1954 Handel “In de laatste klas van de basisschool begon het al te kriebelen. Handel had direct mijn interesse. Ik ruilde een oude portemonnee tegen allerlei simpele dingetjes.”
1967 Wie doet ons wat? “Op mijn 24ste kwam ik bij Van Bommel binnen als junior. De meeste familiebedrijven hebben een soort arrogantie over zich. Die mentaliteit van wie doet ons wat zat me niet lekker. Het woord marketing bestond toen nog niet in de schoenensector. Daar ben ik mee gaan pionieren.”

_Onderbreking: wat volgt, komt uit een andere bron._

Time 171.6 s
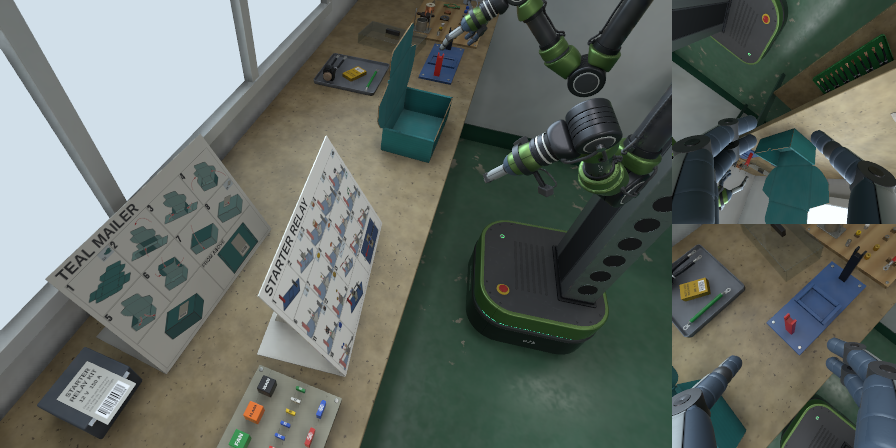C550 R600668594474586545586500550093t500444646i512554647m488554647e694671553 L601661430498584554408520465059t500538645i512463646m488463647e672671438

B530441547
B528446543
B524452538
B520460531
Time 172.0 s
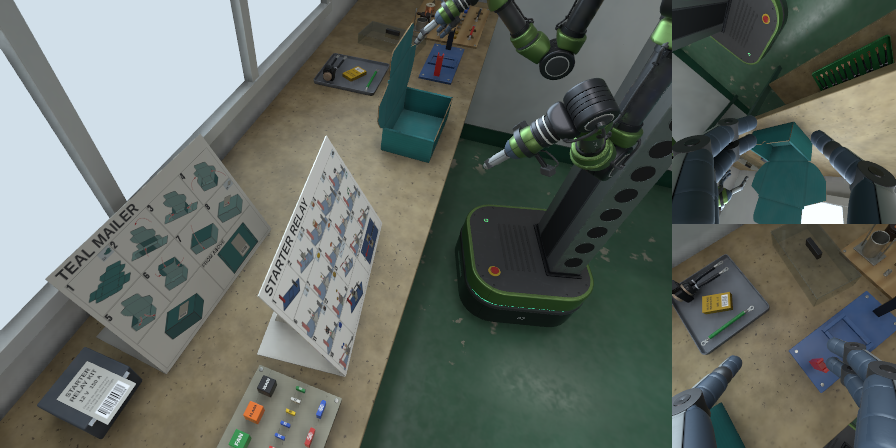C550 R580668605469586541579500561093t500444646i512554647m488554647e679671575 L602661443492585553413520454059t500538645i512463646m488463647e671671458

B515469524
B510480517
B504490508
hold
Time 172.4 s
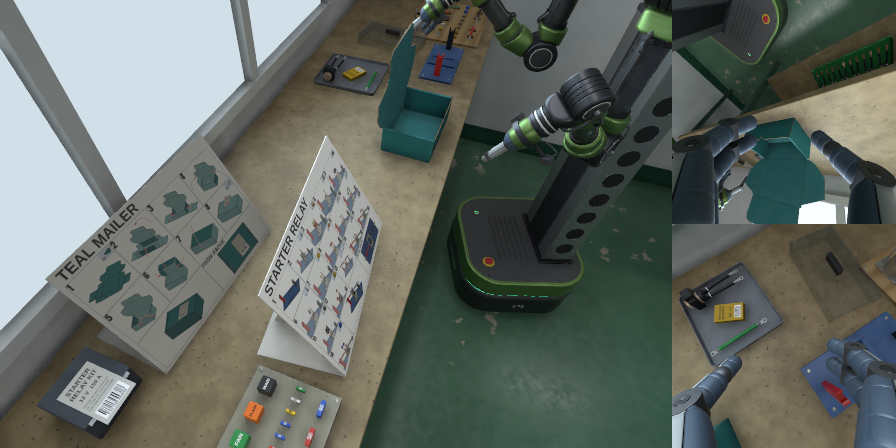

1981 Soepele schoen “De verkoop liep terug en we zaten letterlijk tot over onze oren in de voorraden. Ik heb er alles aan gedaan om de beste te zijn: een freelance ontwerper ingehuurd en gewerkt aan productontwikkeling. Schoenen waren destijds zwaar en van dik materiaal, ze voelden aan als klompen. In de schoenenwinkel werd er tegen de klant gezegd dat hij ’ze maar moest inlopen’. Dat moest echt anders vond ik. Dus stuurde ik aan op het ontwikkelen van een soepele schoen.’’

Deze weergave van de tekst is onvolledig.